Google Authenticator's new feature is not encrypted (Update: Google explains)

Update, April 26, 2023 (03:29 PM ET): Christiaan Brand — who holds the title of Product Manager: Identity and Security at Google — took to Twitter to explain the news story below. His statement (broken up over four tweets) is reposted here for clarity:

We’re always focused on the safety and security of Google users, and the newest updates to Google Authenticator was no exception. Our goal is to offer features that protect users, BUT are useful and convenient. We encrypt data in transit, and at rest, across our products, including in Google Authenticator. E2EE [end-to-end encryption] is a powerful feature that provides extra protections, but at the cost of enabling users to get locked out of their own data without recovery. To make sure we’re offering users a full set of options, we’ve started rolling out optional E2E encryption in some of our products, and we have plans to offer E2EE for Google Authenticator down the line. Right now, we believe that our current product strikes the right balance for most users and provides significant benefits over offline use. However, the option to use the app offline will remain an alternative for those who prefer to manage their backup strategy themselves.

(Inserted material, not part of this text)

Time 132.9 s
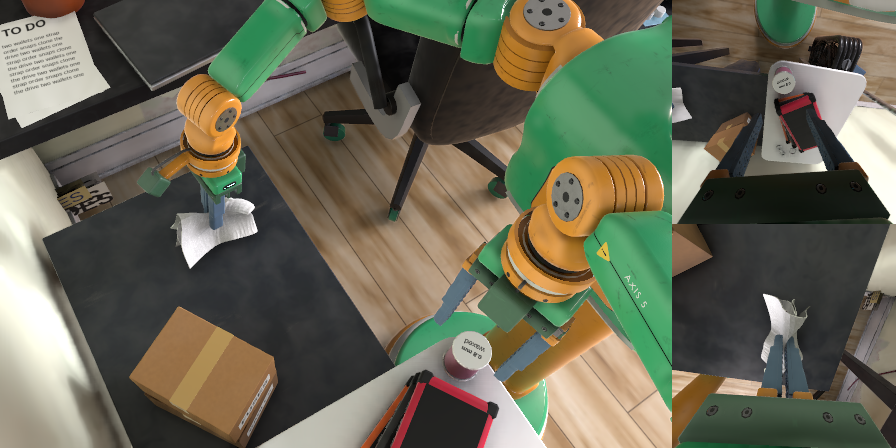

Original article, April 26, 2023 (12:45 PM ET): Earlier this week, Google introduced a new feature to its 2FA Authenticator app. The new feature allows the app to sync to a Google account, allowing Google Authenticator codes to be used on different devices. Now security researchers are saying to avoid the feature for now.

On Twitter, security researchers at the software company Mysk revealed that they tested the Authenticator app’s new feature. After analyzing the network traffic when the app syncs to another device, they found the traffic was not end-to-end encrypted.

We analyzed the network traffic when the app syncs the secrets, and it turns out the traffic is not end-to-end encrypted. As shown in the screenshots, this means that Google can see the secrets, likely even while they’re stored on their servers. There is no option to add a passphrase to protect the secrets, to make them accessible only by the user.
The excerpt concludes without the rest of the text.